Lord Ara Darzi is one of the world's leading surgeons at St. Mary's Hospital, in London. Upon hearing Grassley's above comment, he replied,"That's the most ludicrous thing I've heard. Not just false, but lies to set fear against reform." He went on to say, "it's not just false and distasteful, it's not what I expected, someone in senior political roles to be disseminating fear against the system."

Grassley's misinformed comment goes along with whole concept of government-run, single-payer systems deciding who lives and who dies with "death panels." Even though that's not on the table as a White House-sponsored option, it's considered part of the "slippery-slope" argument, where if we cover the poor with a government plan then everyone will run from private insurance to public, and soon it would be government run. Two problems with this argument. The first is the basic fault of the "slippery slope" argument, that if you do this one little thing then the whole world will collapse. The second is that all of the health care systems that perform better than the US are government run. They are mostly universal, single-payer systems run in democracies - not socialist countries. Some socialists countries, like Cuba for example, do rank higher than the US on the WHO rankings, but most are democracies.

I would take more time to research a magazine article than Grassley is doing to make policy decisions, and that worries me. He's making decisions to shape our medical care, and he has no idea how things work in the UK.

And again, Grassley's comment is out there in the public.
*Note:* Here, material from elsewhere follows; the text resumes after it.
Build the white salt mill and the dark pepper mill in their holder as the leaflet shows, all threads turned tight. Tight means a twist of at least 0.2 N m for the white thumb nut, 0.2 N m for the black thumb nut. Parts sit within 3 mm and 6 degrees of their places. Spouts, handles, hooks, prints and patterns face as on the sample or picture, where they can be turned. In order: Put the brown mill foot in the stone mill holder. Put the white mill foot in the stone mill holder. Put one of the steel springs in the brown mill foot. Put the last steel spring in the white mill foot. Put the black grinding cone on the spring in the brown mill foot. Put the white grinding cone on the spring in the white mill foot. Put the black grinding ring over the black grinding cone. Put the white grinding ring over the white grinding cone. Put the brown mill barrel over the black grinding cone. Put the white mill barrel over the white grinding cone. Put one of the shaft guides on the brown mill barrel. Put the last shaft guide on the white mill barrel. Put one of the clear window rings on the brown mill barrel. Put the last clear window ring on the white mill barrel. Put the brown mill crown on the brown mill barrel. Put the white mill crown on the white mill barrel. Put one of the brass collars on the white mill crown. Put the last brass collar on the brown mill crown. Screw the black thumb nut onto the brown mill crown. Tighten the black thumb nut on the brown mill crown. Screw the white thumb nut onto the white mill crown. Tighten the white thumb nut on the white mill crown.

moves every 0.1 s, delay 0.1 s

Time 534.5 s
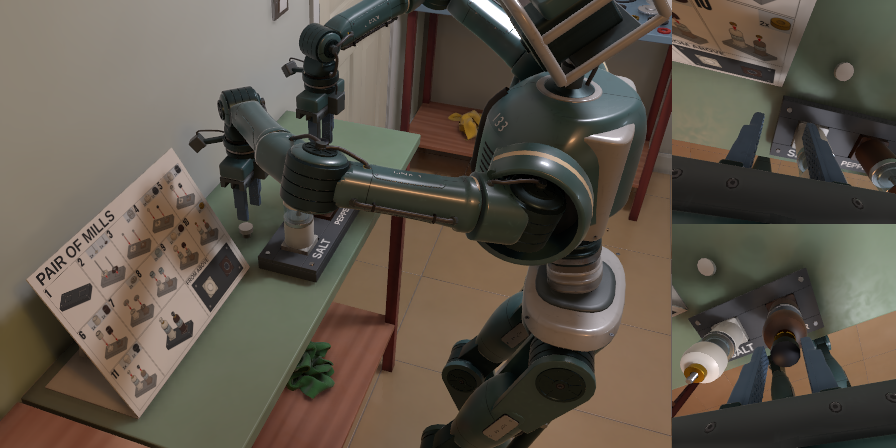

It carries weight because he's the ranking member of the Finance Committee, and he's working directly on health care reform. Talk shows will pick it up, run with it, and repeat it over and over. People will start to believe it's true, even though it's not.

The sad thing is that Grassley has some good ideas about health care reform, but his whacked out, false ideas jeopardize the whole process and fuel an overly-emotional debate. The even sadder thing for all of us is that maybe the reform opponents are right about some things. But they muddy the water up so badly with false statements, that all of that is lost too. In the end, the everyday folks that are suffering now...will continue to suffer later - only they'll be many more of them as time goes on because costs are soaring and fewer companies and people can afford it anymore. But Grassley will still have his insurance, which in the end, is likely what he's most concerned with.